Triaging and Debugging Failures in Deployed Software by Reverse Execution

Many software providers operate crash reporting services to automatically collect failures in deployed software from millions
of customers. Triaging and debugging such failures is critical because they impact real users and customers. However, it is notoriously hard
in practice because developers have to rely on limited information such as memory dumps. In this talk, I will present two systems we built at
Microsoft Research to address the challenges in triaging and debugging failures in deployed software. Both systems were deployed inside
Microsoft as a major solution for triaging and debugging software failures. I will also share our experiences in developing and deploying these
solutions in practice.

First, I will present RETracer, the first system to triage software failures based on program
semantics reconstructed from memory dumps. RETracer is designed to meet the requirements
of large-scale crash reporting services.
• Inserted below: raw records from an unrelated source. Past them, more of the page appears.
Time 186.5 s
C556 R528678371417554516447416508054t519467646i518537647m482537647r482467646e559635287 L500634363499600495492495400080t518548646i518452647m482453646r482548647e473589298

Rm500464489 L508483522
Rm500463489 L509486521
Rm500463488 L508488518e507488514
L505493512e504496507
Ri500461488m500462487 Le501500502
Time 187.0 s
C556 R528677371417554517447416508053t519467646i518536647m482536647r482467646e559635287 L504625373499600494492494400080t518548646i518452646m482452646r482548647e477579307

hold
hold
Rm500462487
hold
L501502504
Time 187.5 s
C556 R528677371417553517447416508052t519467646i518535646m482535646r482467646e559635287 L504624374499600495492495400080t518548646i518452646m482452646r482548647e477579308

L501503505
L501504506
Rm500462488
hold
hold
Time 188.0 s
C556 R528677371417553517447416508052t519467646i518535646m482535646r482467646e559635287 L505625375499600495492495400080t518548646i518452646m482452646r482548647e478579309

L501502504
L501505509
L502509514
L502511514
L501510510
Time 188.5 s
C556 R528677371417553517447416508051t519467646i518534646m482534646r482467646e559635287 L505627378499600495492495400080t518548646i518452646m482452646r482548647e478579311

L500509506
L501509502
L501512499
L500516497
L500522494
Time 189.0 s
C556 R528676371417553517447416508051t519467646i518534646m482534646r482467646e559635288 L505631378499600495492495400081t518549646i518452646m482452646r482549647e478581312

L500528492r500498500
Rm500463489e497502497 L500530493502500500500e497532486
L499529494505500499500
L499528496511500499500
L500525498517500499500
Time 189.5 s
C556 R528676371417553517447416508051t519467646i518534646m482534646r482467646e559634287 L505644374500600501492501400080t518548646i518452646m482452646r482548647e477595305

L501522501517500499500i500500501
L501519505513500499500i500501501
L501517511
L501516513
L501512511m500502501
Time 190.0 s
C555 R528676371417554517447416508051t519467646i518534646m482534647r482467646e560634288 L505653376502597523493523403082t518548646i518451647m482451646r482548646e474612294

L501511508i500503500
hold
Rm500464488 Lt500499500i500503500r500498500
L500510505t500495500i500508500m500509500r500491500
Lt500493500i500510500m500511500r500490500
It performs binary-level backward taint analysis without
a recorded execution trace to understand how functions on the stack contribute to the failure.
When comparing it with the previous crash triaging tool used by Microsoft, we find that RETracer
eliminates two-thirds of triage errors based on a manual analysis of 140 bugs fixed in Microsoft
Windows and Office.

Second, I will present REPT, a practical system that enables reverse debugging of failures in
deployed software. REPT reconstructs the execution history with high fidelity by combining
online lightweight hardware tracing of a program's control flow with offline binary analysis that
recovers its data flow. It is seemingly impossible to recover data values thousands of instructions
before the failure due to information loss and concurrent execution. REPT tackles these
challenges by iteratively performing forward and backward execution with error correction and
constructing a partial execution order with timestamps logged by hardware. When evaluating
it on 16 real-world bugs, we find that REPT can recover data values accurately (93% on average)
and efficiently (less than 20 seconds) for these bugs, and enables effective reverse debugging
for 14 of them.
Weidong Cui is a Principal Researcher managing the Systems Security and Privacy
Research group in the Microsoft Research Redmond lab. Weidong enjoys building real-world
systems to tackle hard problems. His current passion is on ensuring Microsoft Azure is the most
secure cloud. Weidong and his team built REPT, the first lightweight record and replay solution
that is widely deployed to enable reverse debugging of software failures. Weidong led the
development of RETracer, a technology that improves the triaging accuracy of access violations
significantly. Weidong and his collaborators introduced controlled-channel attacks that can steal
rich information from secure enclaves. Weidong also led the development of KOP, a Windows
kernel rootkit detection system that still represents the state-of-the-art after many years.
Weidong is also known for his early work on automatic protocol reverse engineering. Weidong
received his PhD and MS degrees from UC Berkeley, and his ME and BE degrees from Tsinghua
University.